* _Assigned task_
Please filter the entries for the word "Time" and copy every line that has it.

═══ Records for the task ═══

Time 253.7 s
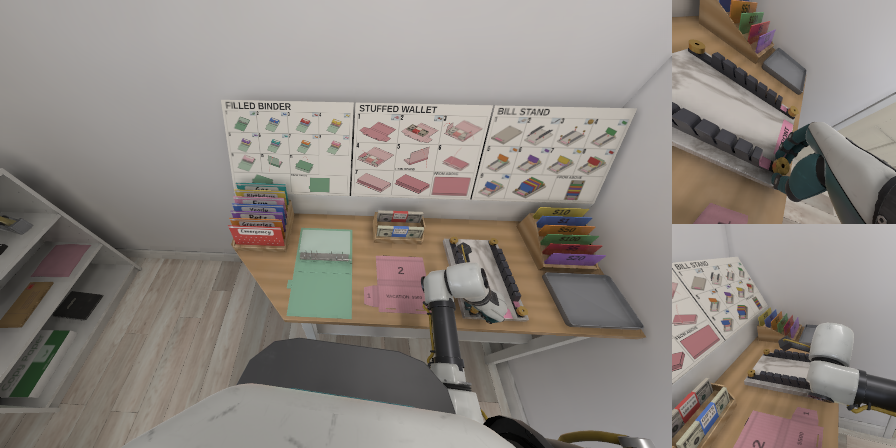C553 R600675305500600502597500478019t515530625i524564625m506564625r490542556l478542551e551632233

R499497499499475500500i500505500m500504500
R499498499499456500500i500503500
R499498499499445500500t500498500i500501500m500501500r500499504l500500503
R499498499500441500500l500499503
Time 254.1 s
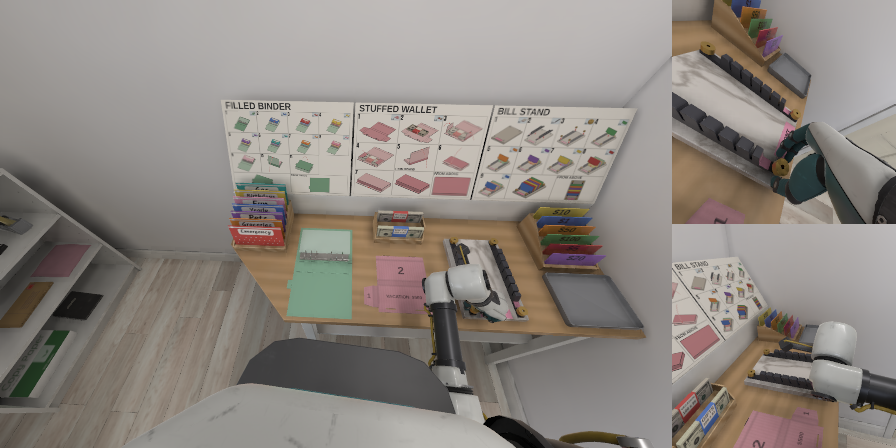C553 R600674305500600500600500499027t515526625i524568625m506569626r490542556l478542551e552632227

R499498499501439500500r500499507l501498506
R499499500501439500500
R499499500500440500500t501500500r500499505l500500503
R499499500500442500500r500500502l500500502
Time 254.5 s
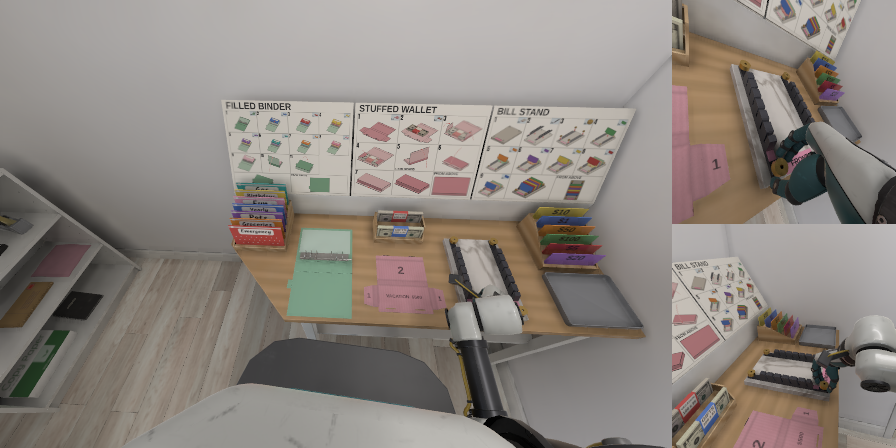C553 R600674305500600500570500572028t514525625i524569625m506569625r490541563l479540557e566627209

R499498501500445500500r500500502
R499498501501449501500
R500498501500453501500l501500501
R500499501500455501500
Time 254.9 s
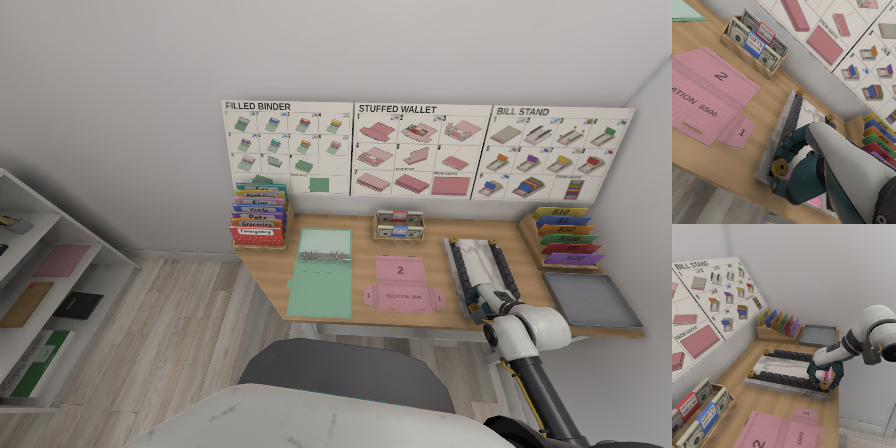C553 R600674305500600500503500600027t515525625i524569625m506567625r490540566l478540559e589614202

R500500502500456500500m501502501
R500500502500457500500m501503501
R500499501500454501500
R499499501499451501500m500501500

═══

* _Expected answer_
Time 253.7 s
Time 254.1 s
Time 254.5 s
Time 254.9 s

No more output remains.